Sırrî-yi Sekâtî hazretleri, % 5’ten ziyâde kâr istemezdi. Bir kere, altmış altınlık bâdem içi almıştı. Bâdem fiyâtı ansızın yükseldi. Sırrî-yi Sekâtî hazretleri, bâdem satmak için gelen dellâla dedi ki:

- Bâdemi altmışüç altına sat!

- Bugün bu kadar bâdem 90 altın ediyor.

- Ben yüzde beşten fazla kâr almam. Âdetimi ve kararımı değiştirmem.

- Ben de bir dellâl olarak, senin malını, râyiçten aşağı fiyâtla satmam.

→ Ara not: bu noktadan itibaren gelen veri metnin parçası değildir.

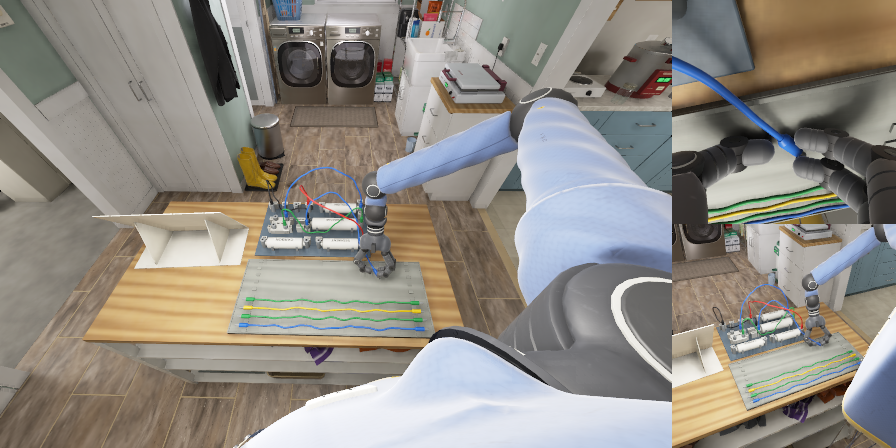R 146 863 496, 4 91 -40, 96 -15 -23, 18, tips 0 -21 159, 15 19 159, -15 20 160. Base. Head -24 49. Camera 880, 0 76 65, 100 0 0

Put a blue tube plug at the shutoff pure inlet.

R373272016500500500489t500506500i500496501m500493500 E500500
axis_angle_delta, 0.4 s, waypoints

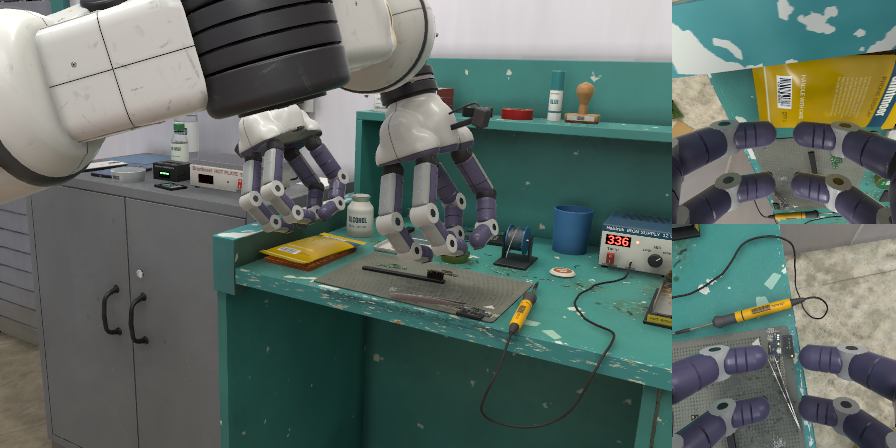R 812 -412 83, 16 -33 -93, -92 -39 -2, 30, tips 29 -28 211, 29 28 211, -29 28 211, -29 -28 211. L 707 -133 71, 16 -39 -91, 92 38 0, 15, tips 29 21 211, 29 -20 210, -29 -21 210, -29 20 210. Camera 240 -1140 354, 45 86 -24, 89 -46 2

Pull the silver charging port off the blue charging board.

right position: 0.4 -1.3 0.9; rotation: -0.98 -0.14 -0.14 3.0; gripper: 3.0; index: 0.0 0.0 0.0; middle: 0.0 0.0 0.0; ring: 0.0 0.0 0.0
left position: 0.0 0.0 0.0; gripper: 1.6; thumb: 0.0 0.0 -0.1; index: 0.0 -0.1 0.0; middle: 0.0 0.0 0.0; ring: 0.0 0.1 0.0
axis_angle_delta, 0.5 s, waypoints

- Ben de salih bir satıcı olarak yüksek fiyâtla satılmasına aslâ râzı olmam.

İşte ihsân böyle olur.

Din büyüklerinden Muhammed bin Münkedir hazretleri, çeşitli kumaş satardı. Kimisinin metresi beş altın, kimisinin, on altın idi. Birgün, kendisi yok iken, çırağı, bir köylüye, beş altınlık kumaşı, on altına satmış. Kendi gelip, haber alınca, akşama kadar köylüyü aradı. Köylüyü bulunca, (Bu kumaş beş altından fazla etmez) dedi. Köylü, (Ben bunu, seve seve aldım) deyince, (Ben kendime uygun görmediğimi din kardeşime de uygun görmem. Ya satıştan vazgeç, ya beş altını geri al, yahut gel, on altınlık kumaştan vereyim) buyurdu. Köylü beş altını geri aldı. Köylü, (Bu mert zât kim) diye sorunca, (Muhammed bin Münkedir) dediler. Bu ismi duyunca, (Sübhânallah! Bu, öyle kimsedir ki, çölde susuz kalınca yağmur duâsına çıkıp, onun adını söylediğimiz zaman rahmet yağar) dedi.

Büyüklerimiz az kârla, çok iş yapar, bunu daha bereketli bulurlardı. Alış-verişte malın kusurunu gizlemek zulümdür. İtimat edene hîle yapmak daha çirkindir. Hadîs-i şerîfte buyuruldu ki:

(Satıcıya itimat eden müşteriden fazla para almak harâmdır.) [Taberânî]

2- Fakîrin malını fazla para ile almalıdır! Meselâ dul kadınların eğirdiği ipliğine, çocukların sattığı meyvelere çok para vermelidir! Bu suretle çalışanlara yardım etmek, sadaka vermekten daha sevâbdır. Böyle yapan Peygamber aleyhisselâmın duâsına mazhâr olur. Hadîs-i şerîfte buyuruldu ki:

(Alış-verişte kolaylık gösterene Allahü teâlâ merhamet eylesin!) [İ.Gazâlî]

Zenginden mal alırken aldanmak sevâb değildir. Mali zâyi etmektir. Pazarlık edip ucuza almalıdır!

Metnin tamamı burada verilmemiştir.